IIRC the protocol allows any authenticated server (with Let's
Encrypt, that's everybody) to return "out-of-bailiwick" answers
(for any unrelated domain).

Yes, a client's designated resolver can also do that, but some
clients perform local DNSSEC validation, and in any case there's a
big difference between trusting name resolution to a set of dedicated
resolvers, vs. each and every server one happens to visit (by
clicking on a malicious link for example).

> >  breaks geo load-balancing,
>
> No, there are no new issues with geo load-balancing compared to using a
> public DNS resolver.

Well, the public DNS resolvers (which I do not use on my network)
typically pass an EDNS0 client-subnet option to the upstream
authoritative server.  I don't recall anything similar in the paper.

But if we're doing away with geo load-balancing, and moving to only
using anycast IPs to reduce latency, that's fine by me, there are
other more important problems.

> > breaks local filters that protect networks against known bad actors,
> > and IDS systems that detect compromised nodes.
>
> If you think there are any new issues compared to using a public DNS
> resolver, I would appreciate you explaining these points.

There are a lot more resolvers than the public DNS resolvers that
you seem to expect the whole world to be using.  The resolvers at
the office and on my home network are local, I don't use "public
DNS resolvers".

> > It introduce a new cache-poisoning channel, and surprising differences
> > between the IP addresses a browser might use to reach a site from cold
> > start vs. after visiting some unrelated site.
>
> Also traditional DNS resolvers are vulnerable to cache-poisoning attacks.

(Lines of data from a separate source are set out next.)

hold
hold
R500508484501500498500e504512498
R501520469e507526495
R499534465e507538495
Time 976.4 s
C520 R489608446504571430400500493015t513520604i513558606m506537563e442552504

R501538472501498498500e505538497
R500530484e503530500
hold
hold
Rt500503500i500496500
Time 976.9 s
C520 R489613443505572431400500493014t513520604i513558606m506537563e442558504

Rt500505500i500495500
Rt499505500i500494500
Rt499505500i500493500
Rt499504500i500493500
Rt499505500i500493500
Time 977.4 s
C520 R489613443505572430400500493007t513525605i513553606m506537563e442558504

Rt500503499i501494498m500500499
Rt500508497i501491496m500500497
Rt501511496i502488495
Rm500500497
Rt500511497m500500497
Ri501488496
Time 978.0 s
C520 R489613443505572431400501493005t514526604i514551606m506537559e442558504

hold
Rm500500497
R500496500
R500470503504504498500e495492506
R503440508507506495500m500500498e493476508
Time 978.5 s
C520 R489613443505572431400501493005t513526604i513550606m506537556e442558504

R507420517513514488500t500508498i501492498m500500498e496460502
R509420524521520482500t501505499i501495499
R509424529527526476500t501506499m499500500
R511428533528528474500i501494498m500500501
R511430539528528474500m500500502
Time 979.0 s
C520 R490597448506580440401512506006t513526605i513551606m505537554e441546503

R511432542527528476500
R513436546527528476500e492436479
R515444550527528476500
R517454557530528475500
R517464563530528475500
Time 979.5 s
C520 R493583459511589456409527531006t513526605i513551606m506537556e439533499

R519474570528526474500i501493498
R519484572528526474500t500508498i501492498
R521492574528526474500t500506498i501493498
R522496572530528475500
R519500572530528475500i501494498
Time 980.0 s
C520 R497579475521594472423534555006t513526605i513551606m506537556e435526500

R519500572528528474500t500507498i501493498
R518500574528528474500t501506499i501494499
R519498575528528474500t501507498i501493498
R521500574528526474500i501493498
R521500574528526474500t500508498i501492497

Not with DNSSEC validation, and modestly difficult off-path.  But
with this proposal, you get cache poisoing by design from any
off-path server the client happens to visit.

> > In the case of IPv6 it can be used to fingerprint and track clients by
> > giving them ephemeral client-specific addresses (in the server's /64
> > or broader prefix) for third-party servers, and then proxying their
> > connections (at layer 4) to the real server, while tracking the
> > client's access to each site.
>
> This tracking mechanism is also feasible using traditional DNS.

But not available to every off-path server I visit.  My resolver
does not do that.  Your proposal would delegate this ability
to every random server I visit.  That's a security fail.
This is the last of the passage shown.